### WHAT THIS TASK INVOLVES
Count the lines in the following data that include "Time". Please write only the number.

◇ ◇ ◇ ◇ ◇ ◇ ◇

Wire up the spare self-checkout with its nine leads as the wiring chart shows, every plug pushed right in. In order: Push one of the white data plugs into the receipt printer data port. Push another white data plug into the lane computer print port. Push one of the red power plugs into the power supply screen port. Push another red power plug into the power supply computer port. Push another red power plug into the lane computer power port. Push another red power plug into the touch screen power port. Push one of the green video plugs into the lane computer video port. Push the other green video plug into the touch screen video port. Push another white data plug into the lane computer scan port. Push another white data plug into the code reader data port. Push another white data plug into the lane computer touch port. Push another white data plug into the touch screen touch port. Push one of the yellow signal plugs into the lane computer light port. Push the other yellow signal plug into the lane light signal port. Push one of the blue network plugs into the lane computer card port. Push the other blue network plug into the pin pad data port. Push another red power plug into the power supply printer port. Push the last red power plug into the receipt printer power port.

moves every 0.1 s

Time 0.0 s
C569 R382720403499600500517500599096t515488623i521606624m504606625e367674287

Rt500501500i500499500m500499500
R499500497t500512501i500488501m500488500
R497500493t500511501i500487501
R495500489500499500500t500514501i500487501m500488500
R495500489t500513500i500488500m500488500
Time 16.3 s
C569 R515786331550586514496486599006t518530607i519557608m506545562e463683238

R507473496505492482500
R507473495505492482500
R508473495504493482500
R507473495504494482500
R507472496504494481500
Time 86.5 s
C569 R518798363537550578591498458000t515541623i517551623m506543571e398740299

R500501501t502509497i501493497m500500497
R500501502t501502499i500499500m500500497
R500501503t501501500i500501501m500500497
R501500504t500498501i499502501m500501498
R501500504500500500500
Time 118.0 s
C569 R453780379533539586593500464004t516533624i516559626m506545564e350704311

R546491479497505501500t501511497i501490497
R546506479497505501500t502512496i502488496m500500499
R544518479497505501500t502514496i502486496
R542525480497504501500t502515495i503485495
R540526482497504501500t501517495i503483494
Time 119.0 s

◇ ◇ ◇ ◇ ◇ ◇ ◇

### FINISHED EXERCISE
5